Social Sundays: Student-Centered Unit

I LOVE student-choice because it empowers, engages, and enlivens my classroom.  I get asked about how to implement student-choice often.  Recently, a colleague asked about creative ways to teach Ancient Greek topics which led to a discussion about incorporating a philosophy unit which further led to how to make it a student-centered unit.  SO (you might be wondering where I am going with this),  I told her about how I create student-centered units (generally) and then what I would do for a philosophy unit, specifically.  Read on for my response...

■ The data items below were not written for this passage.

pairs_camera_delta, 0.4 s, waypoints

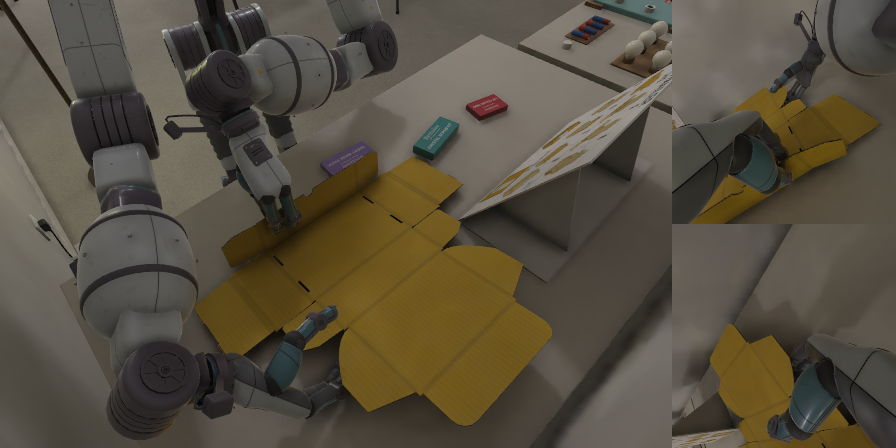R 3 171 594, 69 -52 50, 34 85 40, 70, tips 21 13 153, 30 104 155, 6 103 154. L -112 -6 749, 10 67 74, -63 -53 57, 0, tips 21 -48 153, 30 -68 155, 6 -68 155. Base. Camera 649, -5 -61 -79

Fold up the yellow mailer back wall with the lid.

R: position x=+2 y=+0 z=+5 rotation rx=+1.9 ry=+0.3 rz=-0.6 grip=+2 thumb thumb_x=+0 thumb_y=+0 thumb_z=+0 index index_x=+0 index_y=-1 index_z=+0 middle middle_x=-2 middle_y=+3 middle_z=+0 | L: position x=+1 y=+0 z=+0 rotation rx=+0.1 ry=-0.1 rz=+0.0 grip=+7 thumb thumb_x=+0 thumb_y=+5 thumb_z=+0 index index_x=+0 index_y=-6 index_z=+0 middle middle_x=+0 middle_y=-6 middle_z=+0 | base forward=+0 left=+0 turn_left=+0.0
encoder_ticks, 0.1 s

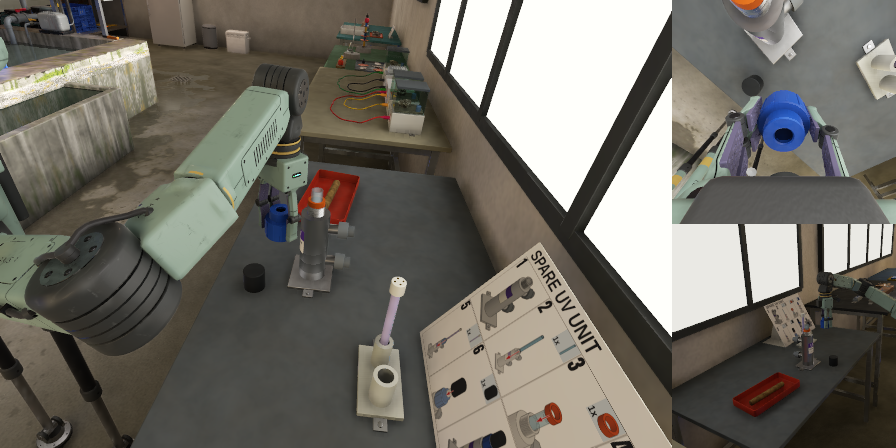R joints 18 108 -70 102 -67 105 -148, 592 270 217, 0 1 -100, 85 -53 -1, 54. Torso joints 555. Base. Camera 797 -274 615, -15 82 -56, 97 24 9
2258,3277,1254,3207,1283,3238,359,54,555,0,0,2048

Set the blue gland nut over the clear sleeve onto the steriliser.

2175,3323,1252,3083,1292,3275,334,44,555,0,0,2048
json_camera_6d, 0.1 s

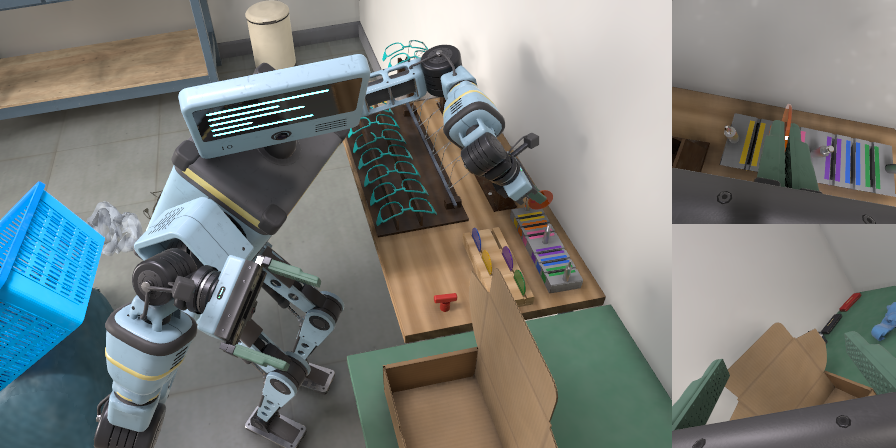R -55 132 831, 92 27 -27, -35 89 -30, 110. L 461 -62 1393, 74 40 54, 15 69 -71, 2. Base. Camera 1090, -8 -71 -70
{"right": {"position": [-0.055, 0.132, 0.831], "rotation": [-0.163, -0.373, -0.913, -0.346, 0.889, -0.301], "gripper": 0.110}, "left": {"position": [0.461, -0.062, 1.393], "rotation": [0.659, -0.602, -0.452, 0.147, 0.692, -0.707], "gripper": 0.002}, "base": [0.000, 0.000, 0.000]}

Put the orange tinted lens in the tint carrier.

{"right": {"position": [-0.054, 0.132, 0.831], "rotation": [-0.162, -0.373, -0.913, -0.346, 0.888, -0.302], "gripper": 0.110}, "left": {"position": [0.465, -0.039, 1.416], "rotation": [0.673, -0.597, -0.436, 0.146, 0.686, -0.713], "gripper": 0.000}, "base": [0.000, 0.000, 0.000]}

For student-centered learning generally:

  • A unit introduction:  I spend 3-4 days using stations to introduce students to topics related to a unit. Students spend time exploring different stations where they will read a brief introduction to the topic (or watch a video), enough to give them a flavor, and then complete a related topic such as making a comic, writing about the topic, or building a model. Each student visits a subset of stations not every one.  This keeps student-choice at the center of the class.
  • The Unit Project (student-choice!): On the second day of the unit, I give students the unit project overview with possible topics and formats for their project.  I don't spend time on this at all.  Students are told they need to review on their own and will be selecting topics and formats in a couple of days. The overview is for students to start thinking about the project/topic, but I don't have big expectations. Really, I want them to know it is coming.
  • Formal unit project discussion/selection: On the 5th day (typically), I formally introduce the project and students do an initial research session on the topic they want to pursue. Most will end up with their initial choice, but some find once they have learned a little more that it doesn't appeal to them, so then they choose something else. They already have ideas about some topics from the stations, but some are eager to branch out to something completely different.
  • Project labs: with topics selected, we mix project labs (work-sessions) into class along with whole class timelines, activities, and discussions related to the unit.  I pace the projects so that rough drafts are due on certain days and we can workshop them. The workshop time should not be discounted.  It is some of the most valuable time students will spend on their topic.  They are eager to share their topics with each other.  Some are highly motivated to push themselves to a higher level once they see drafts from others.  Their own editing skills improve when they work with each other.
  • Project presentations/formats:  A quick word on formats.  I ask students to write an essay on their topic and have a creative element.  The creative part is open-ended, and I have a series of ready-to use formats they can work with if they choose.  Creative pieces include everything from blogs to photo journals to comic books.  I prefer science-fair style presentations where half the class sets up their presentations and the other half walks around to learn, ask questions and provide feedback.  Halfway through class we switch.  This takes less class time than 30 separate 5 minute presentations and engages students more actively.
To see how this might play out in a philosophy unit, here's a short summary:


  • An unit introduction:  I bring in multiple copies of the Cartoon Introduction to Philosophy.  Each station focuses on a specific comic (philosopher) which students then summarize through different formats such as a political cartoon, a piece of art, or a haiku.
  • The Unit Project (student-choice!): On the second day of the unit, I give students a list of the philosophers they can choose from as well as project guidelines.  This is time for them to start thinking. 
  • Formal unit project discussion/selection: On the 5th day, students select topics. If two students want to work on the same philosopher that is okay.  Again, this is student-centered learning.  Even when students work on the same topic, they get different things out of it and share different perspectives.
  • Project labs: Project lab sessions are mixed in with debates on topics such as altruism and human nature.  Students have the opportunity to share their own ideas as well as the ideas of the philosophers they are reading about.  This is our (my) favorite part!
  • Project presentations/formats:  Students present their philosophers.  We wrap up the unit with an analysis activity to compare and contrast the philosophers.  
Find more on student-centered learning and projects on the blog.  And as always, I love your questions, so drop me a note and let me know how I can help your teaching.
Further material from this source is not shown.